History holds some important clues as to what might be expected in the HHS transition. HHS was created in 1980 after the Department of Education was split off. Since then, eight men and four women have been confirmed as Secretary. Of these, five had been governors and five had served in Congress. Two had served in senior federal positions in previous Administrations. Thus, the next Secretary will likely have significant political and managerial credentials. Governors have run the programs financed with federal dollars from HHS agencies including Medicaid, Temporary Assistance for Needy Families (TANF), the Health Resources and Services Administration (HRSA), etc. They also have experienced staff to bring with them so they can “hit the ground running.”

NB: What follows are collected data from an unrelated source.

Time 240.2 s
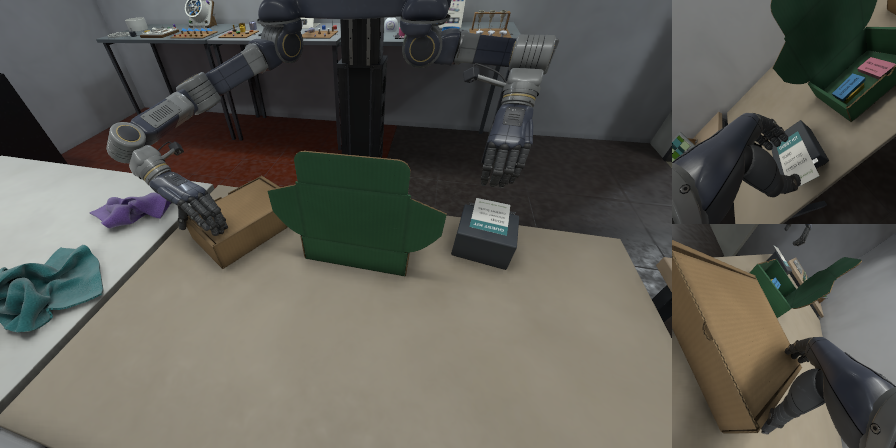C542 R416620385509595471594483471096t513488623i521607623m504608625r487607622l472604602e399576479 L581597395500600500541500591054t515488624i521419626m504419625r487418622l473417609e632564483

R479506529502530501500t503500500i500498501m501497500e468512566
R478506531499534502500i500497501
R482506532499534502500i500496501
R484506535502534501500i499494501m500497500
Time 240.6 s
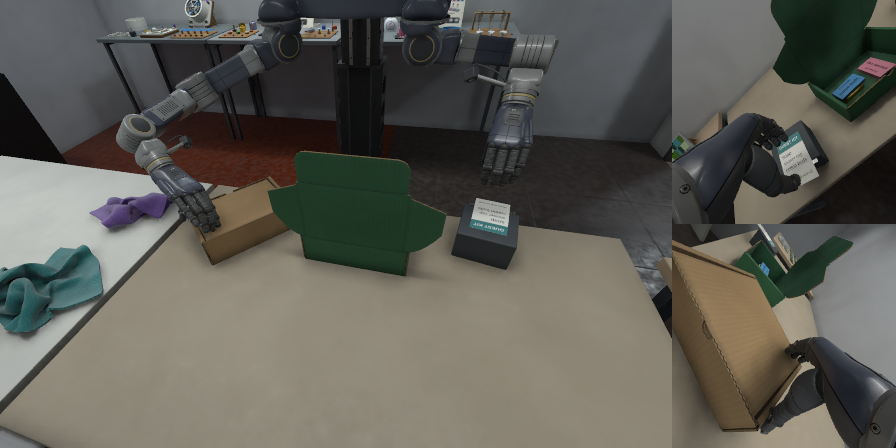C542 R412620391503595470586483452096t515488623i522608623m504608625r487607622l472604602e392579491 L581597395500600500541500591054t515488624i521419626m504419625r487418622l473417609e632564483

The mission of the HHS transition team is to help prepare the new Secretary to take office, whomever that turns out to be. It will identify major decision points that will need to be made over the first 12-month period with a heightened emphasis on the first 30-60-90-180 day periods. The Secretary-designate may not be announced until mid-December and will have to be confirmed by the U.S. Senate. The new 119th Congress will commence January 3, 2025. The White House Transition Team will deputize a “sherpa,” usually a well-known lobbyist, to escort the Secretary-designate to meet with as many Senators of both parties as possible and perhaps multiple times with members of the Committee on Finance who will have to approve the nomination and report to the full Senate. The Trump Administration has a distinct advantage in getting its nominees confirmed quickly because Republicans will control a majority of seats in the new Senate.

The transition team to go into HHS will be small, fewer than 10 people. They are unpaid volunteers who are subject to government background checks. Their job is to collect and report information, not to debate or develop policy. The Biden Administration will try to make as many “final decisions” as possible prior to January 20, 2025 on its key priorities. Any disputes about sharing information will go back to the White House Transition Team to resolve. The Biden Administration will designate senior careerists to who will meet with and prepare briefing material for the Trump transition team. The gears of government will slow, but not stop.

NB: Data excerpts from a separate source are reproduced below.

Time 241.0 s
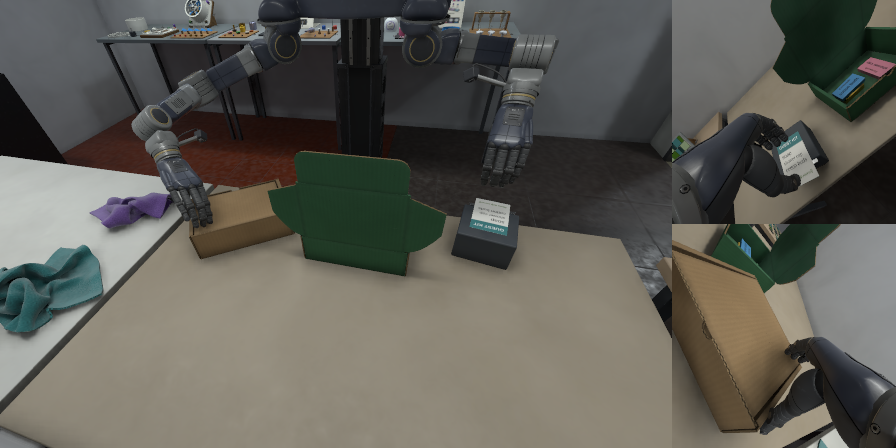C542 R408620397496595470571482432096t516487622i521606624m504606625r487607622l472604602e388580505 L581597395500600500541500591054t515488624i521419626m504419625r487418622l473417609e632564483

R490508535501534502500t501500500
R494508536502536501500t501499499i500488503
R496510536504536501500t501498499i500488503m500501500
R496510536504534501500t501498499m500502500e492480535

The transition team serves another important role by meeting with external groups as well. The HHS transition team will brief the Secretary-designate on a wide variety of subjects, the most important of which may be the “unclear” and “unknown.” It may make recommendations to the Secretary-designate on how to restructure or consolidate the 13 Operating Divisions (OP-DIVs) and 14 Staff Divisions (Staff-DIVs) within HHS. One of the most important developments that could impact HHS since the last transition is the June 28, 2024 Loper Bright decision by the Supreme Court, which effectively overturned the Chevron deference given to federal agencies. The new Secretary will need to develop a new Loper Bright strategy for HHS, especially for the Medicare and Medicaid programs.

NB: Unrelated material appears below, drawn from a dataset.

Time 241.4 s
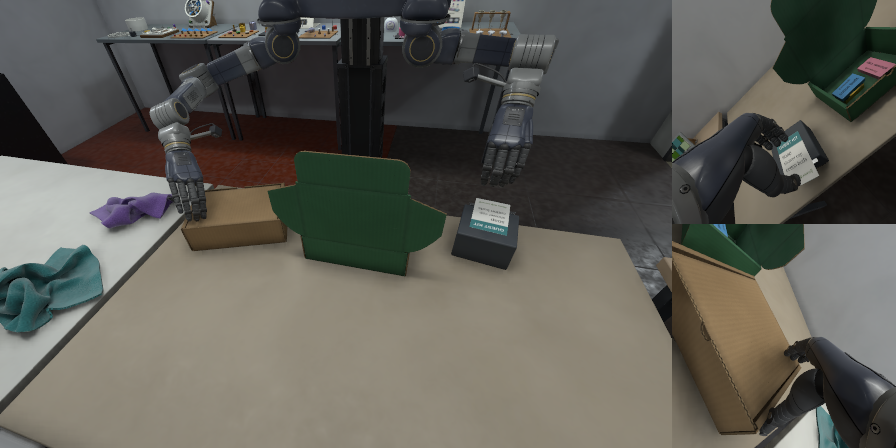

On January 20, the HHS Transition Team will simply and unceremoniously dissolve and be replaced by the Secretary-designee’s own team. If all goes well with the Senate confirmation process, the Secretary will take the oath of office that day. Key positions to be filled immediately with political appointees are Chief of Staff and Assistant Secretaries for Public Affairs, the Office of Legislation, the Office of White House Liaison. A group of perhaps a dozen newly minted “special assistants to the Secretary” will parachute into HHS to continue the transition, many of whom will seek permanent positions. These individuals will serve as liaisons to the OPDIVs and STAFFDIVs which will be headed by careerists who are designated as “acting “administrators and directors. This is a time great opportunity for the new Secretary and team to make decisions quickly without the usual process of consulting with multiple layers of decision-making in a matrix-style organization.

The cycle will restart in November 2028.